Aftermath of Dreaming(113)



At least Reggie is fanatical about his phone messages. Maybe before he gets home, he’ll check from a pay phone, then drive over here. Please, God. I wish Andrew’s arms were holding me in a way that never lets go even when the arms have to.

I curl up on my couch, retreating into it as far back as I can. Like I’m on a precipice from the world’s unendurable drop. The wet, now warm towel is pressed to my lips. It’s no longer doing any good, but it’s comforting, like holding on to a rail.

I can feel my mind trying to back up and move away from this knowledge that it doesn’t want to know. And the knowledge has started moving everywhere inside me, rerouting itself to reach my body’s cells, but they are in flight—shooting every which way before this information can catch them. They don’t want to know that the two who made them—made me—are dead and gone. Life is not an inextinguishable right. Both of my parents are no longer here, therefore one day, neither will I be and vaporized into where?

I stare across the living room and find minuscule safety in this position, so I hold the gaze, not ever dropping it, while waiting and hoping and praying for my phone to ring, for Reggie to be here, for anything to happen that could somehow obliterate this demise, to see someone who has one parent left, who can still sometimes lie to themselves that the end doesn’t come whenever it decides.



I still haven’t heard from Reggie. It’s been twenty-four hours since I left my swollen-lip jumbled message on his machine. Could something’ve happened to him, too? Jesus, not a one-two punch of tragedy, I think as I dial. As I leave Reggie another message, the speaking reopens my lip and blood comes pouring out. The Band-Aid I put on feels oppressive, a reminder of the risk from any communication I make.

I have just hung up the phone when it rings, so I answer it quickly, hoping it’s him immediately calling back.

“Our father’s been dead to me for a very long time,” Suzanne says. “This changes nothing as far as I’m concerned.”

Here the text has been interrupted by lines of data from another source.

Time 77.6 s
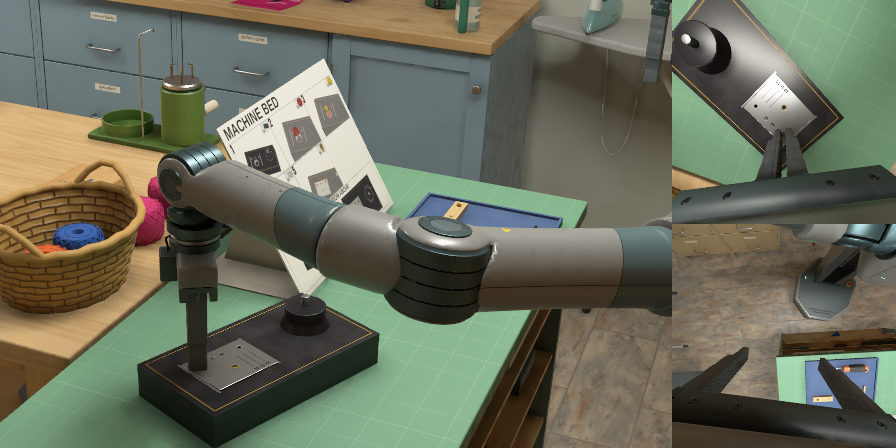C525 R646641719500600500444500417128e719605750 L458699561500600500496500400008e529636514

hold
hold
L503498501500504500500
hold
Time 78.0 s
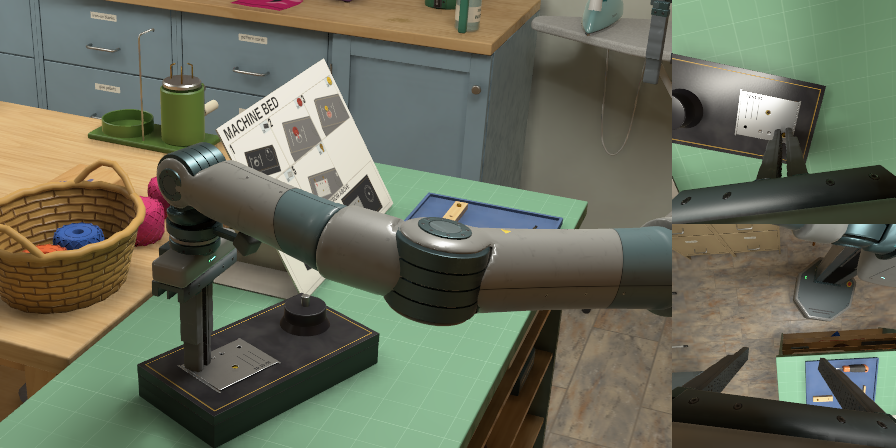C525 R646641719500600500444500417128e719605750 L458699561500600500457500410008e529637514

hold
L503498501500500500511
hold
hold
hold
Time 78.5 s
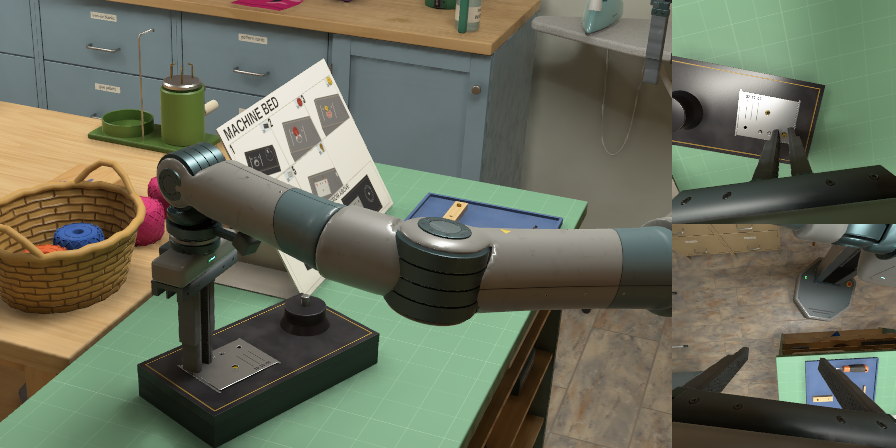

Then why’d you sound so flipped out when you told me? I want to ask, but don’t because it is difficult to keep thoughts in my head long enough for a second sentence to follow a first.

“So, no, I don’t want to do some kind of service with you,” my sister continues. “I’ve moved on already.”

How very efficient of you, I think as we get off the phone, having nothing more to say to each other, though volumes are being transmitted by the sheer act of our hanging up.

My body is beaten up and stiff from the crumpled pose I stayed in on the couch all night long, and my lips are swollen and throbbing red. I can feel my entire body’s internal width and depth fully defined by the aching and soreness. I’m hungry without appetite; exhausted without sleepiness.



My mind is stuck. It recoils from what it knows, then moves awkwardly ahead when I have to speak or perform a task. Backward and forward in a herky-jerky mode. I am frightened that if I don’t somehow jar myself, I’ll stay in this disconnected to-and-fro groove. I need to talk, to walk, to move through a prescribed course of events, and see the specific sight I never have before, my father in a coffin, for my mind to believe and interpret this event. I need family.



On the fifth day since Daddy died, or since I found out that he died, and having still not heard from Reggie—has he suddenly decided to drop me and is using my father’s death as a particularly grisly event to coincide?—so lumping his absence into the barren tundra that is my mind, I decide to go to a funeral from afar. I have no choice. I don’t know anyone here who has recently died, and that’s a dreadful invitation to want, so it will have to be a stranger’s and I’ll just keep my distance, like some bad TV movie where the killer appears at the funeral but conspicuously far from the grave.

Which is a bit how this feels—a killer of parts of me that I didn’t know even existed before. A cellular longing for my father. An inability to comprehend that he is truly and completely gone. A terror has set in inside me that with him out of this world, I have been unleashed into a void that I won’t return from. But at least choosing the outfit for this function is easy: black skirt, black shirt, and black shoes I won’t topple over in. Balance has been an issue these past few days, though I guess the lack of sleep and food could have something to do with that. Gloria brought me a fruit salad yesterday. She saw me haggard and bleary at the mailbox, so I told her why before she could imagine the usual reason for that physical state in this town. Though I’d take hungover whore over grieving daughter any day.

I have no idea if there even is a funeral today, but in a city this large, I figure someone has to have died recently. But just the thought of checking the newspaper or making a call to find one exhausts me, so I find a cemetery nearby and hope for the best. Or worst, I should say.

The Normandy cemetery is one of the oldest in Los Angeles. A huge leaping sprawl of land near the 10 by downtown, its sepulture services aren’t as fashionable as Forest Lawn’s are in Burbank near Warner Brothers and Disney, but giant pine tree branches roam above the graves, a wind is blowing gently, and cobblestone walks twist and sort themselves throughout, taking me past families who have long since dissolved.

The first headstones I study are old and settled into the earth as if the person they represent was meant for nothing more than to claim this land and prevent modernity from growing here. The distance between me here and them there via the death dates is oddly comforting, a silent somber notice of time’s impersonal march.